My assumption would be that these would also make the objects invalid. You can't do anything with these objects anyway, but it's clearer if they are made invalid i nthe spec.
Or, regardless if the APIs we target allow this, should our policy be that if the device becomes invalid/lost all methods on its descendants do nothing if they are called?
That should already the case, except for a few things that are necessary to make lost devices look similar to non-lost devices (for application robustness). Like unmapping buffers or a few other things.
On a related note, is it intended that the encoder finalization methods (
.finish()
/.end()
) only check for the encoder itself to be valid?
This is a very good question, I'm not sure. It feels a little redundant - we could just as well put a check for device loss in every encoder command but what would be the point? But as Corentin says it's also a bit clearer in the spec if we check consistently.

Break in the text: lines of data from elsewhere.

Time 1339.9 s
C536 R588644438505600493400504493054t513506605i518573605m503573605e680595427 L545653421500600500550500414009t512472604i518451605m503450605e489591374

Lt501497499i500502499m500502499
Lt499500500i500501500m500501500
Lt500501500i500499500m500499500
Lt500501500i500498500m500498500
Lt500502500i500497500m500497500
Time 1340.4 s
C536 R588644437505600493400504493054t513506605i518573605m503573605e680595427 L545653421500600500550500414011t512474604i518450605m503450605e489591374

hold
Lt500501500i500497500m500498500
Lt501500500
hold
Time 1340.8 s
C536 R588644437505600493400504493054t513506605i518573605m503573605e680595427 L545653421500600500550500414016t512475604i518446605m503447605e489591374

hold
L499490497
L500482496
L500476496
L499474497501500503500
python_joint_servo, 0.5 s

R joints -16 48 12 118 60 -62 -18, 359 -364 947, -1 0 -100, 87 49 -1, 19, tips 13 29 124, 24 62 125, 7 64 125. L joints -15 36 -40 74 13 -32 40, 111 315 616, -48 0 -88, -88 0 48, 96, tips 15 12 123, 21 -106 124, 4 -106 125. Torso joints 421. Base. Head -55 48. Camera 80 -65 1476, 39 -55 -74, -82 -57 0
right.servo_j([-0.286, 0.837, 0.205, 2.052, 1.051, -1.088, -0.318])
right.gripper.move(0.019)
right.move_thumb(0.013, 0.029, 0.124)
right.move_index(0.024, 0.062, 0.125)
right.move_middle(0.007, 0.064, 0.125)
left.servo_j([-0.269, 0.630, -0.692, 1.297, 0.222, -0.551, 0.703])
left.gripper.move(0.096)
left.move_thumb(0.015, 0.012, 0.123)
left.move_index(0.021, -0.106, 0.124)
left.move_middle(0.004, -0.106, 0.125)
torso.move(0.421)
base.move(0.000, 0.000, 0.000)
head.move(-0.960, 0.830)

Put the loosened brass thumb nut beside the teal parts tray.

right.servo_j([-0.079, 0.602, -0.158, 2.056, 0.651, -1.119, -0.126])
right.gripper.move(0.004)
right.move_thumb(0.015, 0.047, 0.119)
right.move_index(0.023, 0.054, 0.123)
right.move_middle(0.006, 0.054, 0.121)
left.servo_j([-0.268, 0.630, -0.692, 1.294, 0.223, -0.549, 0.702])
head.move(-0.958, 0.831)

In the end the onus needs to be on the implementation to use the backend API correctly, handling when things blow up due to device loss - the spec doesn't have to say that stuff. Just making most stuff unobservable after device loss should be enough to let implementations do what they need to do.
All together, this has me wondering again if we should just remove most of the device-timeline checks for device loss. Instead we could probably describe the behavior in just one place, for example either:
+@toji for thoughts too
we could just as well put a check for device loss in every encoder command...
we could have an algorithm to "issue steps to the queue timeline" which checks for device loss before issuing them.
If the concern is preventing queue timeline steps on lost devices, then doesn't that imply that we don't need to do anything explicit in the encoder? It doesn't issue any queue steps, just enqueues them for later execution at submit time. As such, a check in submit (and other queue methods) should be sufficient for all things encoder. Right?
Beyond that, it feels like you could cover a lot of implementation details with a non-normative note saying that since lost devices do not execute any work on the GPU implementations are free to optimize away encoder steps which cannot ultimately result in queue work.
That doesn't cover resource creation, but those all have device loss checks at the appropriate points already.
Good point, if just for queue timeline steps, we wouldn't have to do anything encoder commands. But actually one case of "device loss" is that the GPU process crashes, and then we can't even do anything on (the real world equivalent of) the device timeline. Right now an implementation has to do things not explained by the spec in order to pretend to run some of the trivial device-timeline steps (e.g. reject mapAsync).
It's probably overly onerous to try to actually have the spec spell out all those things, but we end up leaning heavily on non-obvious guarantees about what steps are unobservable and therefore never need to run. Explicit checks for device loss put a clear cutoff point.
I just realized encoder commands already all validate the encoder state, so we could just as well check for device loss in there.
I think this validation was missing and makes the creation APIs consistent. I think the underlying APIs also require this but I haven't seen it spelled out.